Мелькали зонты и плащи разноцветные,
сиял-серебрился фонарный плафон,
и лились тридцатые в окна рассветные:
в квартире напротив воскрес патефон.
Стоял человек перед ним, не мигая,
как будто он сам – механизм заведённый,
и, с края шагая, взлетела нагая
кудрявая память с корзиной плетёной.
* * *
Когда с небосклона безудержно льёт,
гляди, как питьё превращается в лёд
и время идёт, полумесяц растёт,
а ты – вне сует становления.
Вчера я, по пояс в хрустальной воде,
коснулась тебя, обнаружив предел
того, что витало в льняной темноте
над нами как благословение.
И в белой сорочке, дороги длинней,
я встала в большом и тревожном окне,
как будто лететь предстояло, а мне
впервые хотелось остаться.
Лениво плыла смоляная листва,
и тени плясали в ловушках, едва-
едва понимая причину родства
с самим прародителем танца.
* * *
Кругом вода, одна вода,
и мы в ней дома, словно рыбы…
Не ты ли эти холода
лучами ломкими рассыпал,
и остаётся вглубь уйти,
остаться цельным, хоть и сирым,
и скользкой кожей ощутить
отсутствие границы с миром.
И тем трудней найти слова,
чем явь теплее в нас живая.
Проснись. Вокруг – ни существа,
ни ада, ни Земли, ни рая.
* * *
В каком-нибудь листке окно проделав,
увидишь: шестерёнки света пляшут
и тихо открываются пределы,
где нет того тебя, который старше.
Стоим в конце времён, как ослеплённые,
в конце себя стоим – и не найти
ни друга, ни врага, но ткань зелёная
внезапно разрастается в горсти.
Пройду сквозь дни – и выйду в каждом лете,
ушком игольным преломляя шум.
А ты уже стоишь в его просвете
и так молчишь, как я
не напишу.
* * *
Сама исполняешь свой список простых поручений:
сжечь старые письма, взойти под их пеплом озимой.

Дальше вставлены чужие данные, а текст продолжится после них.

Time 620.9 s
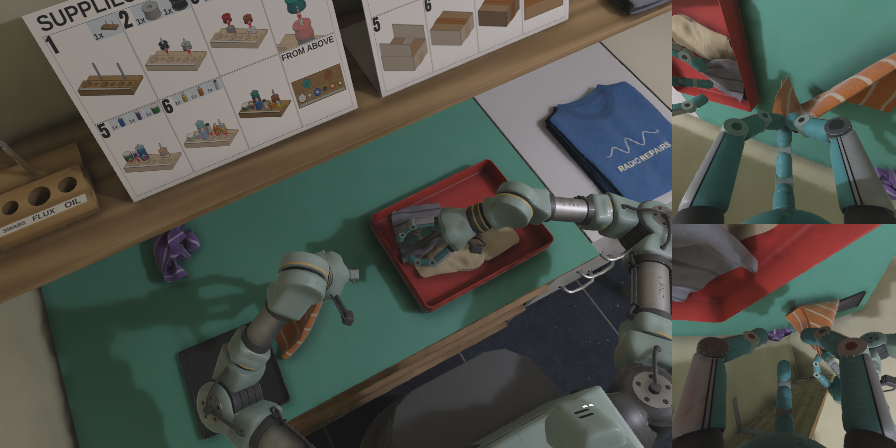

Бельё на морозе ломается, словно печенье.
И веет озоном – и чем-то невыразимым.
Во всём, чем мы стали, порядок найдётся едва ли:
мы неотличимы от птицы, сидящей на ветке.
Покоится сдобное тесто под бережной марлей,
под снегом и глиной покоятся скифские предки.
– Мы дома! Мы дома!
В чернильной родной пустоте…
Не спрашивай, кутаясь в дым от свечного огарка,
найду ли родство между голубем этим – и тем
седым собирателем крошек на площади Марко.
* * *
Как сжимается время, чей вечно простуженный нерв
отрывает побег от земли, устремляя наверх!

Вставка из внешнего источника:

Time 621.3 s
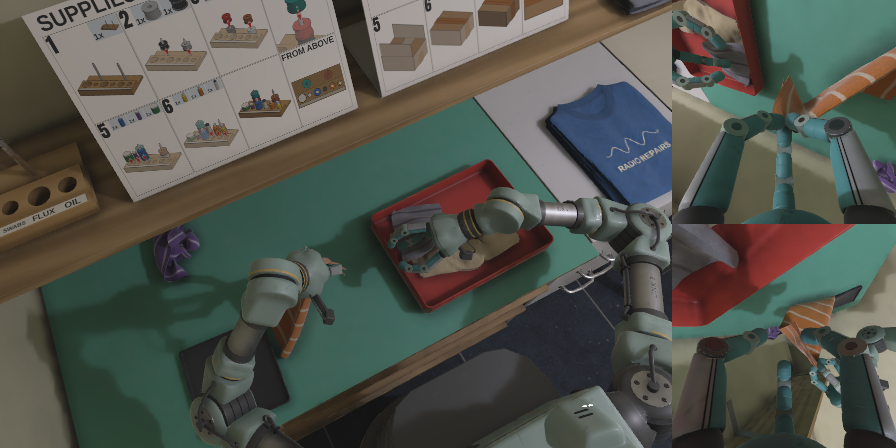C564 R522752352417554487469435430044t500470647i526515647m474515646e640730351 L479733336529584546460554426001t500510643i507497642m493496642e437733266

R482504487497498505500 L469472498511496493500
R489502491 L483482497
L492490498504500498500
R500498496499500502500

Его царство – в музее весов, эталонов и мер,
оно скалится пастью безумных парижских химер
и коптит вековое окно. Превращается в статую,
над камнями возносится и, обожжённое, падает.
Прикоснёшься к нему – обнаружишь себя нерождённой
и пойдёшь громыхать по дороге пустынной и тёмной.
* * *
Шагнёшь за тот край, где цветущая кожа
граничит не с воздухом, а с круговертью
подвижной, как сны, обтекаемой смерти –
и ты воскрешён, но немного подкошен,
сушёным букетом повиснешь над дверью
закрытого терема, тёмных гостиных,
где люди в сутанах, как исповедь, длинных
<под платьем – привязанный к росчерку зверь>.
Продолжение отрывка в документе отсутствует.